Building of the global movement for health equity: what health care can do

ScienceDirect – The Lancet : Building of the global movement for health equity: from Santiago to Rio and beyond – Thanks to @katellington for sending this my way.

Contained within is a concise statement of where health care fits into social determinants. Worth a read to see what’s new in social determinants. And from the read, social determinants is more new than I thought….

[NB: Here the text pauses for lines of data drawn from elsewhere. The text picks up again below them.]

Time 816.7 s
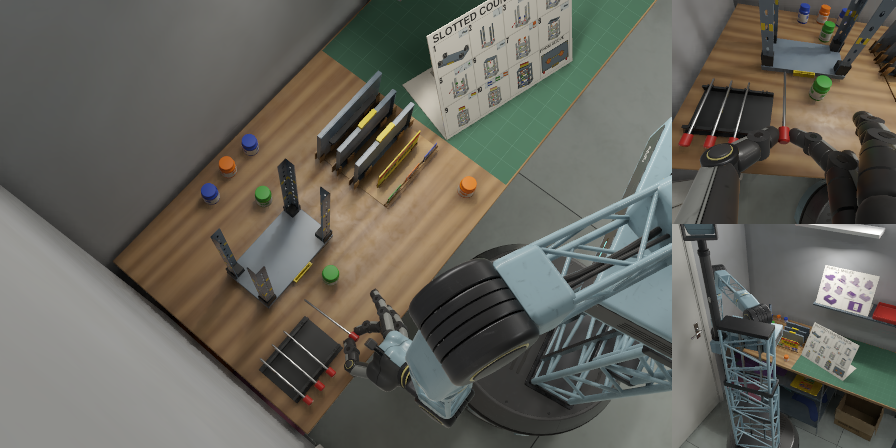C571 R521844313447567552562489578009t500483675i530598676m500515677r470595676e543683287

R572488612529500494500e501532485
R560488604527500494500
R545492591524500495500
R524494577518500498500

…. there are three important roles for the health-care system (webappendix p 1). First is to ensure universal access to high-quality care, with increased focus on prevention and health promotion.13 Second, people in the health sector—from the Minister of Health to primary care professionals and medical and health organisations—should be the advocates for action on social determinants of health. There are good examples of cooperative working between health and other sectors. Third, ensure that routine monitoring systems are in place for health equity and the social determinants of health, undertake evaluation of policies on these topics, and increase the knowledge base.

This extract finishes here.